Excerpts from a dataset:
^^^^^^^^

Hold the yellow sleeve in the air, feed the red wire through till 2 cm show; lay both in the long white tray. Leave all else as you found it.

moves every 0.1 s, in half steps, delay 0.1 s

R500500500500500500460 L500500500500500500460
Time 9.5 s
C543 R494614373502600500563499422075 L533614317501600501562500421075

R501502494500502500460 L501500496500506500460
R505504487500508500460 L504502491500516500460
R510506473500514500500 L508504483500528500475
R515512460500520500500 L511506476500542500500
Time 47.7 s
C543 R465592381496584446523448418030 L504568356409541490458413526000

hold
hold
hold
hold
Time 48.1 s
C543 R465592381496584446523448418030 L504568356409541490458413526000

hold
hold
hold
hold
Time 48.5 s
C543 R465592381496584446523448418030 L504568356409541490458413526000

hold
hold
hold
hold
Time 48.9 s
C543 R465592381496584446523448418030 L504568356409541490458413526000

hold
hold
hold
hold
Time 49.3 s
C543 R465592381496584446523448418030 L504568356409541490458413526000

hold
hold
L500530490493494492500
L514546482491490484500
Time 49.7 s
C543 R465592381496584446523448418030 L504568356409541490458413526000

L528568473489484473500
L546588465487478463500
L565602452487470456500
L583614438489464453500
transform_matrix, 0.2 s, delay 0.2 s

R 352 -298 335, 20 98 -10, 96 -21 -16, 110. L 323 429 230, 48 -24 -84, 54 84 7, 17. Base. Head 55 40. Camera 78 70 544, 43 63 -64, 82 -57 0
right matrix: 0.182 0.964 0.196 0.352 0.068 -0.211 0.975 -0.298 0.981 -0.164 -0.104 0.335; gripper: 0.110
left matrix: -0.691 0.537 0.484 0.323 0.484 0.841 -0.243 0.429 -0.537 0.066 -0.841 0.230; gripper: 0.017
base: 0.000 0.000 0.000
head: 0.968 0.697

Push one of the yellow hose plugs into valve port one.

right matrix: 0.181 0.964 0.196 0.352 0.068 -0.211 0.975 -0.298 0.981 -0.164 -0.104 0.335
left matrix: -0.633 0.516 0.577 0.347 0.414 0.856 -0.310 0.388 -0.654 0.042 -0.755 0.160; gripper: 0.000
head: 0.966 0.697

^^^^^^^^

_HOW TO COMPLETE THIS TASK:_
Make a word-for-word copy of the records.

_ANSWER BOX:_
Hold the yellow sleeve in the air, feed the red wire through till 2 cm show; lay both in the long white tray. Leave all else as you found it.

moves every 0.1 s, in half steps, delay 0.1 s

R500500500500500500460 L500500500500500500460
Time 9.5 s
C543 R494614373502600500563499422075 L533614317501600501562500421075

R501502494500502500460 L501500496500506500460
R505504487500508500460 L504502491500516500460
R510506473500514500500 L508504483500528500475
R515512460500520500500 L511506476500542500500
Time 47.7 s
C543 R465592381496584446523448418030 L504568356409541490458413526000

hold
hold
hold
hold
Time 48.1 s
C543 R465592381496584446523448418030 L504568356409541490458413526000

hold
hold
hold
hold
Time 48.5 s
C543 R465592381496584446523448418030 L504568356409541490458413526000

hold
hold
hold
hold
Time 48.9 s
C543 R465592381496584446523448418030 L504568356409541490458413526000

hold
hold
hold
hold
Time 49.3 s
C543 R465592381496584446523448418030 L504568356409541490458413526000

hold
hold
L500530490493494492500
L514546482491490484500
Time 49.7 s
C543 R465592381496584446523448418030 L504568356409541490458413526000

L528568473489484473500
L546588465487478463500
L565602452487470456500
L583614438489464453500
transform_matrix, 0.2 s, delay 0.2 s

R 352 -298 335, 20 98 -10, 96 -21 -16, 110. L 323 429 230, 48 -24 -84, 54 84 7, 17. Base. Head 55 40. Camera 78 70 544, 43 63 -64, 82 -57 0
right matrix: 0.182 0.964 0.196 0.352 0.068 -0.211 0.975 -0.298 0.981 -0.164 -0.104 0.335; gripper: 0.110
left matrix: -0.691 0.537 0.484 0.323 0.484 0.841 -0.243 0.429 -0.537 0.066 -0.841 0.230; gripper: 0.017
base: 0.000 0.000 0.000
head: 0.968 0.697

Push one of the yellow hose plugs into valve port one.

right matrix: 0.181 0.964 0.196 0.352 0.068 -0.211 0.975 -0.298 0.981 -0.164 -0.104 0.335
left matrix: -0.633 0.516 0.577 0.347 0.414 0.856 -0.310 0.388 -0.654 0.042 -0.755 0.160; gripper: 0.000
head: 0.966 0.697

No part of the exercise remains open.